Academic Editor: Le Sun

Received28 May 2022

Revised30 Jun 2022

Accepted25 Jul 2022

Published17 Aug 2022

Abstract

With the emergence of several new services such as driverless vehicles and virtual reality, mobile communication networks face problems such as heavy load and insufficient computing resources. The development of cloud, edge, and mobile edge network computing provides a good solution to this problem. This paper proposes the development of a user energy efficiency fairness task unloading algorithm for cloud-side networks. First, a cloud-side network cooperation model is constructed. The model ensures the efficient use of user energy and addresses the task offloading decision and resource allocation optimization problem jointly. Using the generalized fraction theory, the optimization problem is transformed into an equivalent convex problem by introducing relaxation as well as auxiliary variables. Next, the centralized energy efficiency fairness (CEEF) and alternating direction method of multiplier (ADMM)-based energy efficiency fairness algorithms are implemented to obtain an optimal solution for the optimization problem. Finally, through experimental simulation, the convergence of the CEEF- and ADMM-based energy efficiency fairness algorithms is verified. Compared with noncooperative algorithms, the performance of our proposed method increased by 30.76%. The proposed algorithm has been verified to ensure the fairness of user energy efficiency.

1. Introduction

With the rapid advances in mobile communication, several new applications such as virtual/augmented reality, face recognition, and automated driving have been developed. These applications demand ultra-low delay and high reliability of mobile networks [1–3]. Although these new applications enhance the convenience of performing tasks, the amount of data and energy consumed to transmit data has increased at an astronomical rate. This has led to a heavy processing burden on the network communication equipment. Cloud-side networks can help realize comprehensive applications regarding communication computing and resource collaboration to efficiently mitigate the burden on the communication equipment [4–10]. Therefore, research on cloud-side networks is of great significance. An incredible amount of research has been conducted in recent years.

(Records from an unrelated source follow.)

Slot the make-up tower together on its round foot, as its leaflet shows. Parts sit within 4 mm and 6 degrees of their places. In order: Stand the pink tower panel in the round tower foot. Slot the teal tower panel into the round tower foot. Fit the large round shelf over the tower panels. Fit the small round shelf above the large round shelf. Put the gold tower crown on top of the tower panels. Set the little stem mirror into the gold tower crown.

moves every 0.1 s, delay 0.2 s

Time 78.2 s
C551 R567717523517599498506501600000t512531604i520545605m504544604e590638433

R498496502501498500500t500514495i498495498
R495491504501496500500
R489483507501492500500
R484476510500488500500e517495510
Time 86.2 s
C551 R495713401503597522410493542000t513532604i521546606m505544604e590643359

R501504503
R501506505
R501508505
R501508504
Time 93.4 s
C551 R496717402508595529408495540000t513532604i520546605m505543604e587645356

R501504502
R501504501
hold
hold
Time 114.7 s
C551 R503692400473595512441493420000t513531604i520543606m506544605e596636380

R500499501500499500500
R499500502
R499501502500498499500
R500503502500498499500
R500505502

The combination of cloud-side networks and mobile edge computing (MEC) [11–15] technology is able to fulfill the networking requirements of communication, computing, and business processing. It can realize an effective support system for the network providing novel applications. By applying MEC technology, users on the cloud-side network can upload computing tasks with high computing requirements and energy consumption to edge nodes. Edge computing nodes are very close to users. Therefore, data transmission pressure and link congestion can be effectively alleviated. Simultaneously, the network bandwidth demand and transmission delay in data computing and storage process can be significantly reduced [16–18].

At present, considerable advancements have been made in the field of mobile edge computing for cloud network-edge network applications. Previous research used edge nodes and mobile devices to form an edge computing system wherein mobile devices have computing tasks [19]. Considering the frequency adjustment and nonadjustment of edge access points, different methods were used to obtain the unloading decision. A user cooperative cloud network-edge mobile edge computing model was also proposed, whose primary objective is minimizing the task processing delay to make the optimal task offloading decision [20]. Stochastic optimization theory was also used to make the optimal unloading decision for the computational unloading problem [21]. The data cache in the mobile edge computing model was considered to obtain the unloading decision by considering the average minimum task processing delay [22]. These studies only focused on the optimization analysis of the task unloading decision-making and did not study the resource allocation problem.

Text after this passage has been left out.